On April 17, 19 and 20, the rebel Forces for the Defense of Democracy (FDD) shelled residential neighborhoods with no nearby military targets in the capital Bujumbura and the towns of Gitega and Ruyigi, killing at least six civilians and wounding more than forty others. An FDD spokesman declared they attacked in order to push the government to further negotiations.
On April 23, government troops reportedly massacred some twenty civilians at Kabezi just outside of Bujumbura in apparent reprisal for a rebel attack on a local military post.
“Burundians see this transition as a time of fear, not a time of hope,” said Alison Des Forges, senior adviser to the Africa division of Human Rights Watch. “Civilians still have no faith that they won’t become the targets of unpredictable violence, either from the government or from the rebels.”
In the first-ever peacekeeping mission of the African Union, more than one hundred South African troops arrived in Bujumbura this week.
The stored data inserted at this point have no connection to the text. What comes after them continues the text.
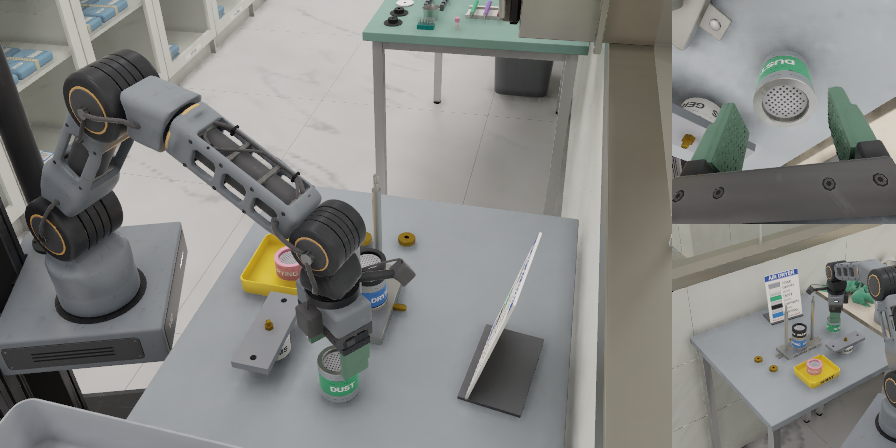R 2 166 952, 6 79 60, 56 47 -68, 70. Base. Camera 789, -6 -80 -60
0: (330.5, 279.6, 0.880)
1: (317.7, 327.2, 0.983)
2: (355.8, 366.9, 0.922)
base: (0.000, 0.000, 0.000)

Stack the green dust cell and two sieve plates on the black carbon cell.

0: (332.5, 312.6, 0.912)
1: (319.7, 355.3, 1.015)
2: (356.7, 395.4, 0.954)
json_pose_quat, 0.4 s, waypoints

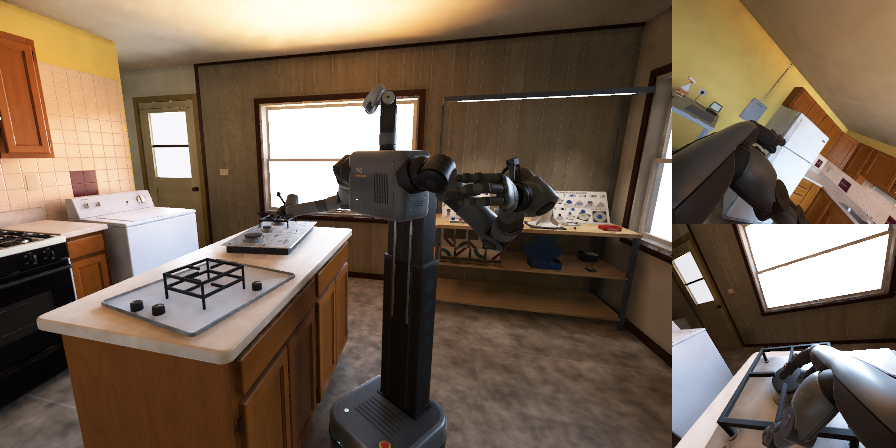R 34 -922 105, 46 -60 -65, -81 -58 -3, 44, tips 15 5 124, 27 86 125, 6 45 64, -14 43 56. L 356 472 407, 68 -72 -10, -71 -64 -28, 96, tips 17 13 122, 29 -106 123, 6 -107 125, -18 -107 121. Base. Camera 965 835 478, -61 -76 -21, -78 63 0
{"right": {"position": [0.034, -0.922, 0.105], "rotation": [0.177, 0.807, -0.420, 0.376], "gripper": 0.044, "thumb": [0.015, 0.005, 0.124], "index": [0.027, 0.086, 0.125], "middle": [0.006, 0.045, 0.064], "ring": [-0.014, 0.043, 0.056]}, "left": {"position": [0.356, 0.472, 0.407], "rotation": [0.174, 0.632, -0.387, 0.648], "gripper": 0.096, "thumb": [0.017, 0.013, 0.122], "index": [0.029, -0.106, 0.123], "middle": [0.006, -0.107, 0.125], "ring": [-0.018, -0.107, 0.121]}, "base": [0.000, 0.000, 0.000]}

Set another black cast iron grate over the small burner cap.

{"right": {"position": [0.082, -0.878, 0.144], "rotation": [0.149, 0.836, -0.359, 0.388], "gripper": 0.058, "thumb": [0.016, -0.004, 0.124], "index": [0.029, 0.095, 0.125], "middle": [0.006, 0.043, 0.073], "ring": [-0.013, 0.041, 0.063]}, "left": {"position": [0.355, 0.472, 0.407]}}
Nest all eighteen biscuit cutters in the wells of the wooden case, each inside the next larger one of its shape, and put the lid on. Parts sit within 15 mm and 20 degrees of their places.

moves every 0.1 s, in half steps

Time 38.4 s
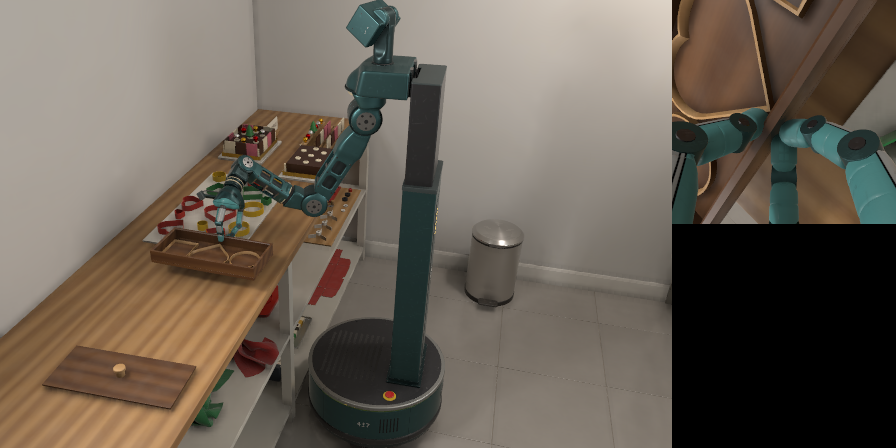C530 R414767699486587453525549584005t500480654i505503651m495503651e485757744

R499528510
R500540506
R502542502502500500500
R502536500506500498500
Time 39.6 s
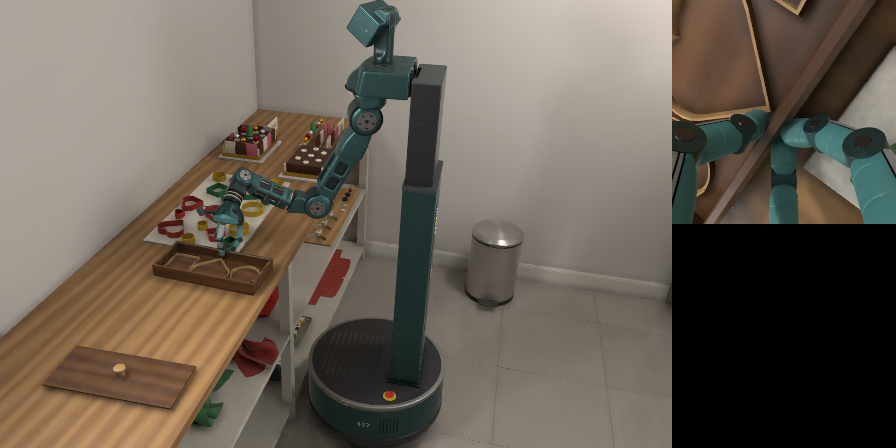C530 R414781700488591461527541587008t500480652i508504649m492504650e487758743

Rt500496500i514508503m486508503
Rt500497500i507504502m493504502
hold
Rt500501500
They are the first of a force of some 3,500 soldiers, including some from Mozambique and Ethiopia, meant to monitor the shaky cease-fire. Despite general international praise for this effort, funders have contributed only a fraction of the millions needed for the operation.
The Buyoya government made little progress in rendering justice for crimes committed during the war, but last week lawmakers hurriedly passed four laws to deal with such crimes. One, a first step in ratification of the International Criminal Court, is clear, but the others propose having an international commission of inquiry, a national truth commission, and national courts all deal with ethnic slaughter over the past forty years. The broad and overlapping mandates leave it vague exactly how justice will be delivered.
“Promises have gotten Burundi nowhere,” said Des Forges. “The government and rebels need to implement the cease-fire, international donors need to fund the peace-keepers, and legislative and judicial authorities need to make the new laws on justice workable.”